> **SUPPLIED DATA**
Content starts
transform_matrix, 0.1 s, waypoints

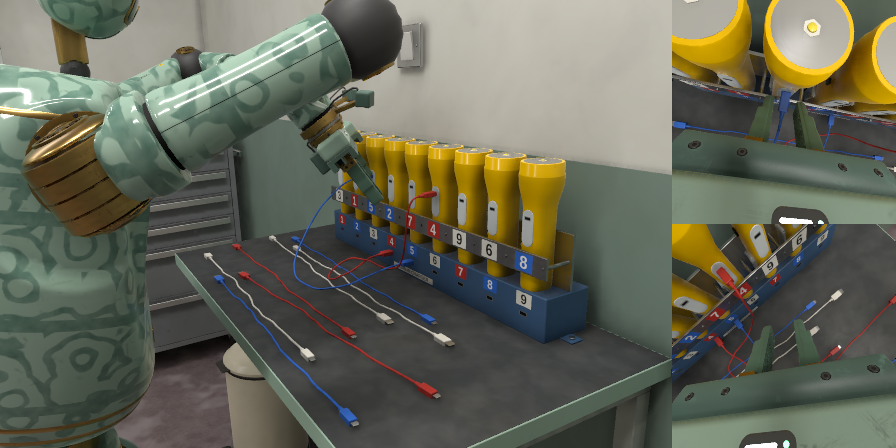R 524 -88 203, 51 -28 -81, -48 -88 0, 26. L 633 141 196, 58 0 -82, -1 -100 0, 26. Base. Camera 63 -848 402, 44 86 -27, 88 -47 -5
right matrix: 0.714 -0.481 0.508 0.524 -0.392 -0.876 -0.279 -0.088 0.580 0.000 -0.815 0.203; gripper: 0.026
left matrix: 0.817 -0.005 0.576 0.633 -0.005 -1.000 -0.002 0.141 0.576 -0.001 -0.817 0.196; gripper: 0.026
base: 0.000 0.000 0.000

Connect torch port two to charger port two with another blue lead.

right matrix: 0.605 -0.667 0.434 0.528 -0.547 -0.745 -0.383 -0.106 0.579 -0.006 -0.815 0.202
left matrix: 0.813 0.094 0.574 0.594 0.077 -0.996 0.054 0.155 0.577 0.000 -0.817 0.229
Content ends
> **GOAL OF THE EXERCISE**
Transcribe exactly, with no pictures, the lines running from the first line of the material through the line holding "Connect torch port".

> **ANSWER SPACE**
transform_matrix, 0.1 s, waypoints

R 524 -88 203, 51 -28 -81, -48 -88 0, 26. L 633 141 196, 58 0 -82, -1 -100 0, 26. Base. Camera 63 -848 402, 44 86 -27, 88 -47 -5
right matrix: 0.714 -0.481 0.508 0.524 -0.392 -0.876 -0.279 -0.088 0.580 0.000 -0.815 0.203; gripper: 0.026
left matrix: 0.817 -0.005 0.576 0.633 -0.005 -1.000 -0.002 0.141 0.576 -0.001 -0.817 0.196; gripper: 0.026
base: 0.000 0.000 0.000

Connect torch port two to charger port two with another blue lead.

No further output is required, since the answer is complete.